The annualised growth rate of the US economy in the first quarter was 2.5 per cent; the annual gain in earnings per share was 5.2%; the annualised gain in the market was 46%. Of course, as has been pointed out by the assiduous Marsh, Dimson and Staunton, or by Jay Ritter, there is no clear statistical link between GDP growth and equity returns at all.
The mainstream has now been recognizing this.
And as I have been pointing out this is not your daddy or your granddaddy's stock markets.
And more on why the current environment or the parallel universe is unsustainable, again from the Buttonwood… (bold mine)
The hope is that higher share prices can eventually produce a self-fulfilling cycle via a wealth effect (and on this note, the University of Michigan survey last week showed consumer confidence at a six-year high) or indeed on business investment. Mr Makin notes that real household net worth is up by about $4 trillion over the last year, helped by houses as well as stocks. He estimates the wealth effect at about 4% over a year; thus the boost to consumer spending was $160 billion, or 1% of GDP. This may indeed explain why US consumer have shaken off the effect of the rise in payroll taxes this year.
But the offset of this wealth effect is that the household savings rate fell to 2.6% in the first quarter, down from 5.1% in 2010. As Mr Makin points out, this is ominously similar to the pre-2007 pattern of high consumption based on the hope that asset prices would stay high. The potential long-term problem here is that asset prices tend to revert to the mean; people may be saving too little for their retirement on the view that markets will do all the work. As in 2007 and 2008, they may get a nasty shock later on. One could make quite a bearish case for US equities in the long run, on the grounds that share price valuations (as measured by the Shiller p/e) are higher than average and profits are at a post-1947 high as a proportion of GDP.

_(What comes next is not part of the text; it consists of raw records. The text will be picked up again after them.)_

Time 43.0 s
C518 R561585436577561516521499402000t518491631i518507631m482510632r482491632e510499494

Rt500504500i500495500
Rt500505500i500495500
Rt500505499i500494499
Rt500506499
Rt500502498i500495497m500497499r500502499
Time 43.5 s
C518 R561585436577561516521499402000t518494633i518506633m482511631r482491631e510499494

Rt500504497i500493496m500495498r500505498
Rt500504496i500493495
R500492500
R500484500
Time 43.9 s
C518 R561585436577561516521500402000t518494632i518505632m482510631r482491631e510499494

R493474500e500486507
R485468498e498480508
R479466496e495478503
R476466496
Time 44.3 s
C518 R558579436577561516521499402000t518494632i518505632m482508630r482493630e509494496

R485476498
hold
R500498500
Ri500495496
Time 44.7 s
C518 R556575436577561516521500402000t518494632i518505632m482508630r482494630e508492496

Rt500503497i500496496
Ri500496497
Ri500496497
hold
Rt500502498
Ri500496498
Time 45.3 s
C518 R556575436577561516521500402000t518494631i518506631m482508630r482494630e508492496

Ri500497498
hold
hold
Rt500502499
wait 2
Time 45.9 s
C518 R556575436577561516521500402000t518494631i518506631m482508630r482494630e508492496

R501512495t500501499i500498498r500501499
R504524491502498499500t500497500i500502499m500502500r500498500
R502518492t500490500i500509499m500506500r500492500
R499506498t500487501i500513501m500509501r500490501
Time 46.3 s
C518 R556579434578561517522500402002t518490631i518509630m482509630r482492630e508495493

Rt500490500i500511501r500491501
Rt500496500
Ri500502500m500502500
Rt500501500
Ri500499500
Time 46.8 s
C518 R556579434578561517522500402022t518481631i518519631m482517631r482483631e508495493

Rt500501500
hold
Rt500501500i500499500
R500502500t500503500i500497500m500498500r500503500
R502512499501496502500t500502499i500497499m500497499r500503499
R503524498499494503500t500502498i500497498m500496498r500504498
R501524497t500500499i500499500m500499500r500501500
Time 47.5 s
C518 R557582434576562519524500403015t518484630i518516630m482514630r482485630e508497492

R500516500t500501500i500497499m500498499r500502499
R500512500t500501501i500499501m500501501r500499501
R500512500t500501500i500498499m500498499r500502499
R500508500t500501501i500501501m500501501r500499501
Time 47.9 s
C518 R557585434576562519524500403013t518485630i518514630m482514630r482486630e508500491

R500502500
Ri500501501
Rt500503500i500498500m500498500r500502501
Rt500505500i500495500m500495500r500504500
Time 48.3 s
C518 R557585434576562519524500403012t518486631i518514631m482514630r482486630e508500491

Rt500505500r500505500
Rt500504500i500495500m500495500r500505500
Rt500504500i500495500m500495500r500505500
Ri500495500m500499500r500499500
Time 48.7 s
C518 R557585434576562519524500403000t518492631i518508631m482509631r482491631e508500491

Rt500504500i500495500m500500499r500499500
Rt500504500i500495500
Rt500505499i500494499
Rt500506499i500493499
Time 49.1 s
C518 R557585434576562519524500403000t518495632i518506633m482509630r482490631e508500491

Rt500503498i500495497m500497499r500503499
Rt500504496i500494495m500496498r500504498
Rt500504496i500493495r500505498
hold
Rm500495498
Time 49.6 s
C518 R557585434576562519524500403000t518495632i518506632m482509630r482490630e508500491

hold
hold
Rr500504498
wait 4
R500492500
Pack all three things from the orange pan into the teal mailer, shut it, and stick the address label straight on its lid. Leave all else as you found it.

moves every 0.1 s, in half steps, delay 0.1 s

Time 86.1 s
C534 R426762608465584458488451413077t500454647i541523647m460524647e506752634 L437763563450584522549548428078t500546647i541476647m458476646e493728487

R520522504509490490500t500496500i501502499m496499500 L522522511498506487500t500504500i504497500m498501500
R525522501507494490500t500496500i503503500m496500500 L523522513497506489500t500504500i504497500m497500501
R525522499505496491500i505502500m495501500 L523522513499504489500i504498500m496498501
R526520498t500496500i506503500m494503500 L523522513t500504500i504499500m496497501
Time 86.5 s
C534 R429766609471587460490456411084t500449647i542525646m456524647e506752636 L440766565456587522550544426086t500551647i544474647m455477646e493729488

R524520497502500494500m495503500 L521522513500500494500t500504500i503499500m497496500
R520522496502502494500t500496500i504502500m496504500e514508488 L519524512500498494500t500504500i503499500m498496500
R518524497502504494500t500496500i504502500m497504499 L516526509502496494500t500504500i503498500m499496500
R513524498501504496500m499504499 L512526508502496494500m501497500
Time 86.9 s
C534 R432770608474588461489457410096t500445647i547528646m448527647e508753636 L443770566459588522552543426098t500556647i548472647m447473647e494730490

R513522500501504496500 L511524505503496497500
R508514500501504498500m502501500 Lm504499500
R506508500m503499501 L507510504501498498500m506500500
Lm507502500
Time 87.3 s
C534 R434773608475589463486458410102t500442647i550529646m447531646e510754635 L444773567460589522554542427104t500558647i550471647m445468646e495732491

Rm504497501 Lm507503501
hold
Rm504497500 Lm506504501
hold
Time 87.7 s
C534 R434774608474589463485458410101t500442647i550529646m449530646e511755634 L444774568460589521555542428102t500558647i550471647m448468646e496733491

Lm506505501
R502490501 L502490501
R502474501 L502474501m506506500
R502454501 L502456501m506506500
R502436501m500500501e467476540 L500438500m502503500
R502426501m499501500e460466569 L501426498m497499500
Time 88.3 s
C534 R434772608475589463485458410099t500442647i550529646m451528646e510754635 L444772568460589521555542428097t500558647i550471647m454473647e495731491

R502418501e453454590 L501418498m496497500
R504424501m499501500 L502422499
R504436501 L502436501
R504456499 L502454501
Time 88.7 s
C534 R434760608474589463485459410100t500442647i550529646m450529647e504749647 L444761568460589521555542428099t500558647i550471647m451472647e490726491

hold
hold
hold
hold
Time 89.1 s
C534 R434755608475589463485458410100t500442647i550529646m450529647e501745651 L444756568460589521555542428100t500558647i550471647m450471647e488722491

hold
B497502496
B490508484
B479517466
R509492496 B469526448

The lesson is whatever statistical growth seen from today is mostly a reflection of credit driven elevated prices of financial assets rather from real economic growth. The same holds true for the Philippines.
The mirage of statistical growth.
Hence Ben Bernanke realizes that any pullback of steroids would expose on this sham that would undermine the banking sector’s balance sheets.
Also an ‘exit’ would also mean the pulling of the proverbial rag underneath the FED’s monetization of US debts which hardly anyone talks about.
Bottom line: The protection of the banking sector and the Fed’s financing of US government debt have been the main pillars that undergirds the FED’s credit easing policies. That’s why such “exit” or “withdrawal” blarney are what I call as poker bluff. The Fed cannot afford it.
IN withholding the truth, the Fed’s communication’s strategy seems as the guileful employment of cognitive dissonance in order to confuse the public.
Political language…is designed to make lies sound truthful and murder respectable, and to give an appearance of solidity to pure wind. One cannot change this all in a moment, but one can at least change one's own habits, and from time to time one can even, if one jeers loudly enough, send some worn-out and useless phrase — some jackboot, Achilles’ heel, hotbed, melting pot, acid test, veritable inferno, or other lump of verbal refuse — into the dustbin where it belongs.